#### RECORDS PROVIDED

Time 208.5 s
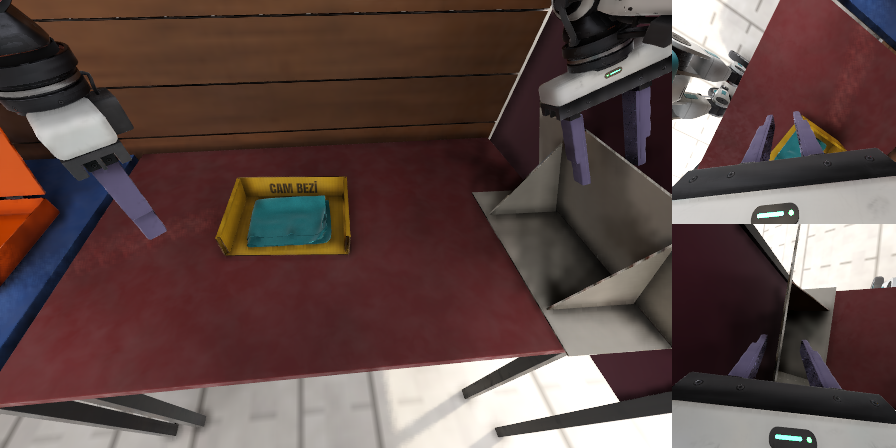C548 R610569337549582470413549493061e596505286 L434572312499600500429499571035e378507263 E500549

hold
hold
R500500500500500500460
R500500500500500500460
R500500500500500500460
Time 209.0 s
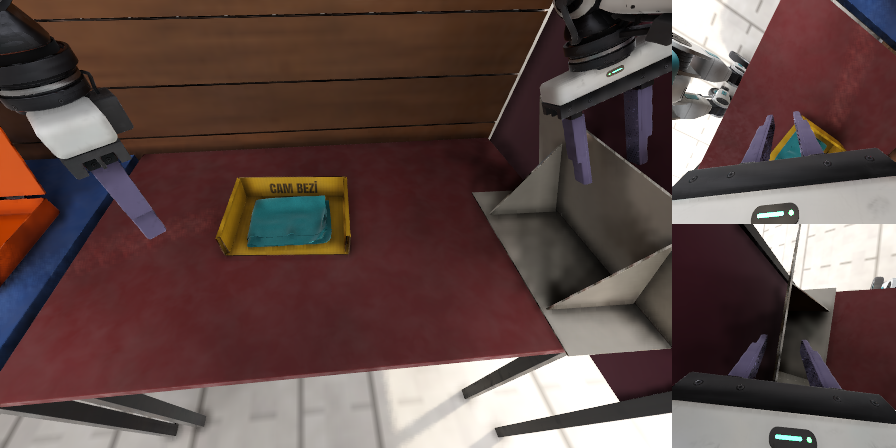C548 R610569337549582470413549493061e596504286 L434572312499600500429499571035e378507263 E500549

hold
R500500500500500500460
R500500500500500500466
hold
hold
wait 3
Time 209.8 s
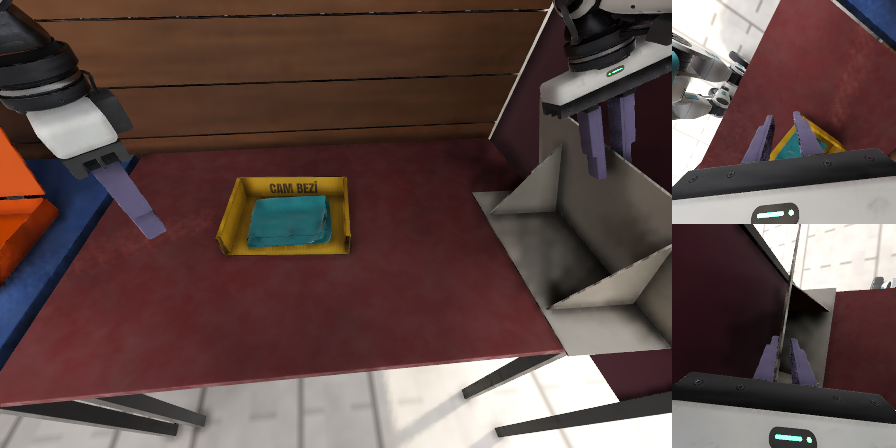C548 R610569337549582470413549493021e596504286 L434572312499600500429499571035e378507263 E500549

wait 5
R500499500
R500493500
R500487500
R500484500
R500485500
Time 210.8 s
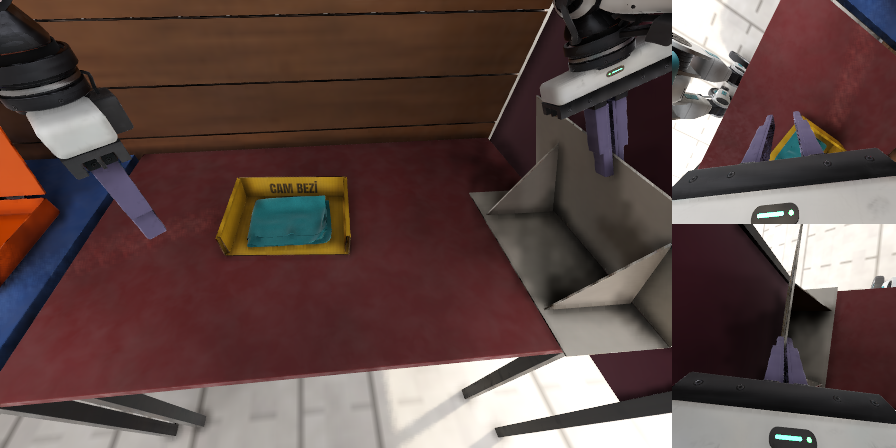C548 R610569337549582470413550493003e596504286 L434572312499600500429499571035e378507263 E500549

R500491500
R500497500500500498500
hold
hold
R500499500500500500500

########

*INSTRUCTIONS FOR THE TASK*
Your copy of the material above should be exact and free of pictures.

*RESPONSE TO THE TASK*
Time 208.5 s
C548 R610569337549582470413549493061e596505286 L434572312499600500429499571035e378507263 E500549

hold
hold
R500500500500500500460
R500500500500500500460
R500500500500500500460
Time 209.0 s
C548 R610569337549582470413549493061e596504286 L434572312499600500429499571035e378507263 E500549

hold
R500500500500500500460
R500500500500500500466
hold
hold
wait 3
Time 209.8 s
C548 R610569337549582470413549493021e596504286 L434572312499600500429499571035e378507263 E500549

wait 5
R500499500
R500493500
R500487500
R500484500
R500485500
Time 210.8 s
C548 R610569337549582470413550493003e596504286 L434572312499600500429499571035e378507263 E500549

R500491500
R500497500500500498500
hold
hold
R500499500500500500500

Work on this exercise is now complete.